On October 28, Hana Securities stated that the United States Federal Reserve's decision to end its Quantitative Tightening (QT) would have only a limited impact on the market. Instead, the company analyzed that attention should be focused on additional "balance sheet normalization" policies, including the reduction of the maturity of U.S. Treasury Securities (UST), following the end of QT.
Park Junwoo, a researcher at Hana Securities, made this statement in a report titled "Policies After QT That Matter More Than QT Itself," released ahead of the Federal Open Market Committee (FOMC) monetary policy meeting scheduled for two days starting today. He noted, "The end of QT is expected within this year."

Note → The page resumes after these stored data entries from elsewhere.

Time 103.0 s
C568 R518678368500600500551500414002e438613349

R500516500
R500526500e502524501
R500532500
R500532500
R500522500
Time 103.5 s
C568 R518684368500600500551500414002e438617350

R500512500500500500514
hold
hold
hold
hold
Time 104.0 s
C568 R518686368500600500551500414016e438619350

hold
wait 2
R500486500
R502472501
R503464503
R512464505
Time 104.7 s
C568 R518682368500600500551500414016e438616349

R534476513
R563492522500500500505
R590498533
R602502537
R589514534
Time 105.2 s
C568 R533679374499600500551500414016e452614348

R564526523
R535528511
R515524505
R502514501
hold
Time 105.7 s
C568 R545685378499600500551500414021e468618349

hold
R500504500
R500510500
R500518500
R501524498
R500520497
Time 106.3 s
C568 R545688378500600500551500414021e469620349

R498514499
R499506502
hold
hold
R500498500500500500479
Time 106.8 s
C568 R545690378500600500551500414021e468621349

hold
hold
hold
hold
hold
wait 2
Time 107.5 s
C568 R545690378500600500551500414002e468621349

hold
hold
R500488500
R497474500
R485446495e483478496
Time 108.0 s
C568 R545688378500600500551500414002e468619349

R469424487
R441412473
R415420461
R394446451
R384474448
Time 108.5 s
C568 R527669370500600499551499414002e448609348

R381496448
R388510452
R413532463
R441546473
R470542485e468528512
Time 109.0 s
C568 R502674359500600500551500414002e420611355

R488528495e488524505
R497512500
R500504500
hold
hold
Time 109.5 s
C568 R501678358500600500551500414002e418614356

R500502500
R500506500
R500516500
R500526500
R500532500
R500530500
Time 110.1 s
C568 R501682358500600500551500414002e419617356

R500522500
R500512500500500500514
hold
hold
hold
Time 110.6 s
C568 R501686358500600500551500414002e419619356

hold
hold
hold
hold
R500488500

First, Park explained, "As of October, the Fed's reserves stand at around 2.9 trillion dollars, slightly below 10% of Gross Domestic Product (GDP), indicating that the end of QT is imminent." He added, "With the federal government shutdown dragging on, the Treasury General Account (TGA) balance at the U.S. Treasury has increased to 950 billion dollars due to tax inflows, accelerating the pace of reserve depletion. Conditions in the funding market are also showing signs of tightening, as reflected in the rise of the Effective Federal Funds Rate (EFFR) and the Secured Overnight Financing Rate (SOFR)."
He noted that, with the end of QT approaching, some in the market have raised the possibility of so-called "not-QE" measures. However, he assessed, "The likelihood of this materializing is low, as safety nets such as the Standing Repo Facility (SRF) are in place." "Not-QE" is an unofficial term referring to policies that resemble Quantitative Easing (QE) but are not officially QE. He continued, "The end of QT is already known to the market and will have only a minimal impact. It is reasonable to interpret it merely as a factor that could heighten expectations for an easing cycle."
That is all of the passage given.